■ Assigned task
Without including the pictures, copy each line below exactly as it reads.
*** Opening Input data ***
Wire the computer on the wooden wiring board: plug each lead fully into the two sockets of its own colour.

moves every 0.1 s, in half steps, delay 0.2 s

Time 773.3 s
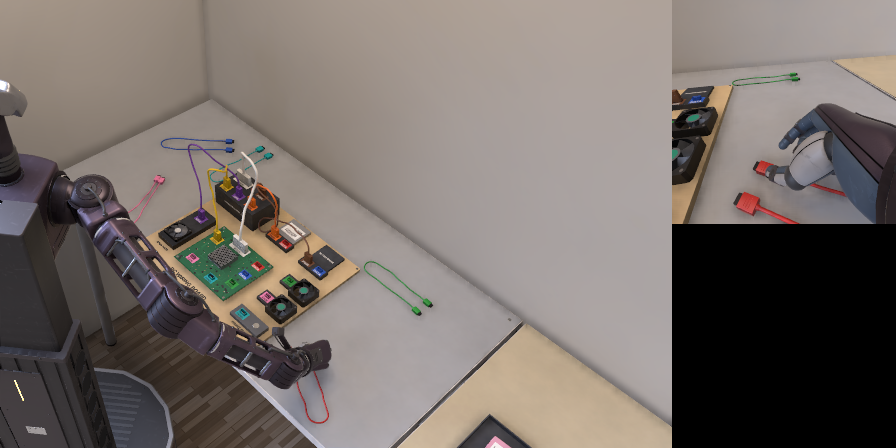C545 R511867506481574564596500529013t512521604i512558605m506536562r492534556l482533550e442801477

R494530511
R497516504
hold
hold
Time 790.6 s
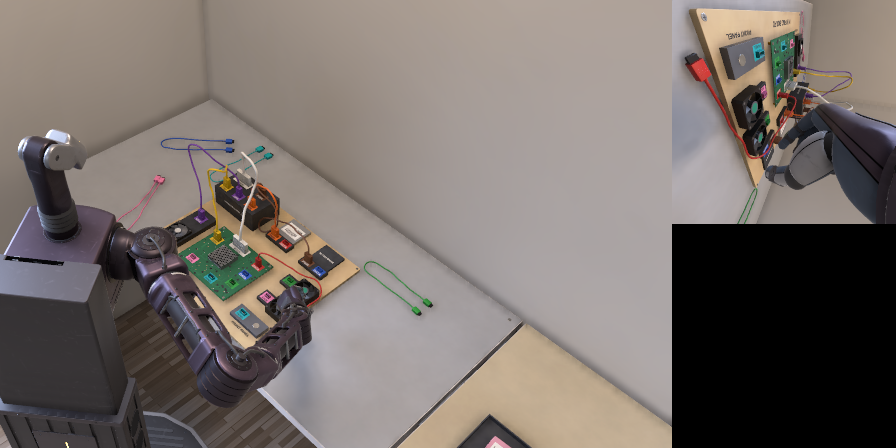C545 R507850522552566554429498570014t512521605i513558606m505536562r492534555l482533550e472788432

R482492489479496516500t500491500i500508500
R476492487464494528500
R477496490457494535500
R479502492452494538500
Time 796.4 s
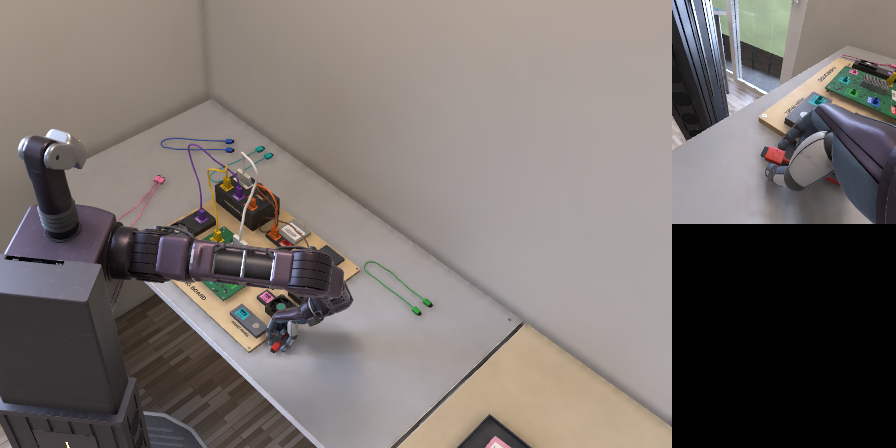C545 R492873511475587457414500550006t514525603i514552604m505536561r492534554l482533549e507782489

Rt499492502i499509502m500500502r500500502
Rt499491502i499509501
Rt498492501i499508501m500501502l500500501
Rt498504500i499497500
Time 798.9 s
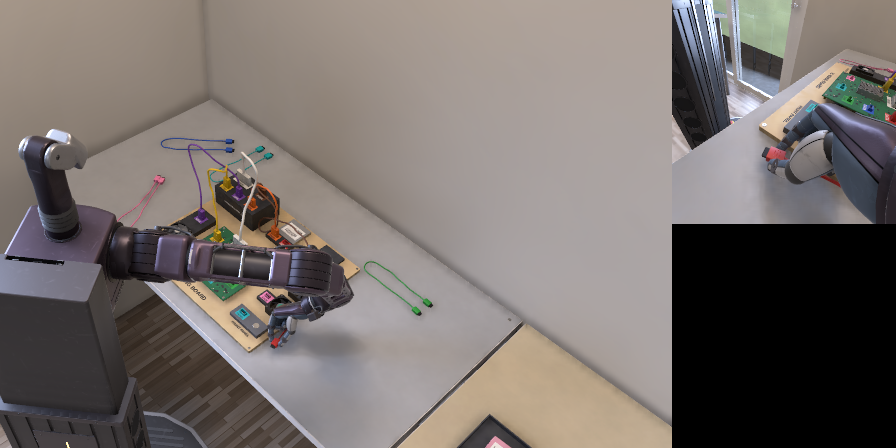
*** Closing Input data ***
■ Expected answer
Wire the computer on the wooden wiring board: plug each lead fully into the two sockets of its own colour.

moves every 0.1 s, in half steps, delay 0.2 s

Time 773.3 s
C545 R511867506481574564596500529013t512521604i512558605m506536562r492534556l482533550e442801477

R494530511
R497516504
hold
hold
Time 790.6 s
C545 R507850522552566554429498570014t512521605i513558606m505536562r492534555l482533550e472788432

R482492489479496516500t500491500i500508500
R476492487464494528500
R477496490457494535500
R479502492452494538500
Time 796.4 s
C545 R492873511475587457414500550006t514525603i514552604m505536561r492534554l482533549e507782489

Rt499492502i499509502m500500502r500500502
Rt499491502i499509501
Rt498492501i499508501m500501502l500500501
Rt498504500i499497500
Time 798.9 s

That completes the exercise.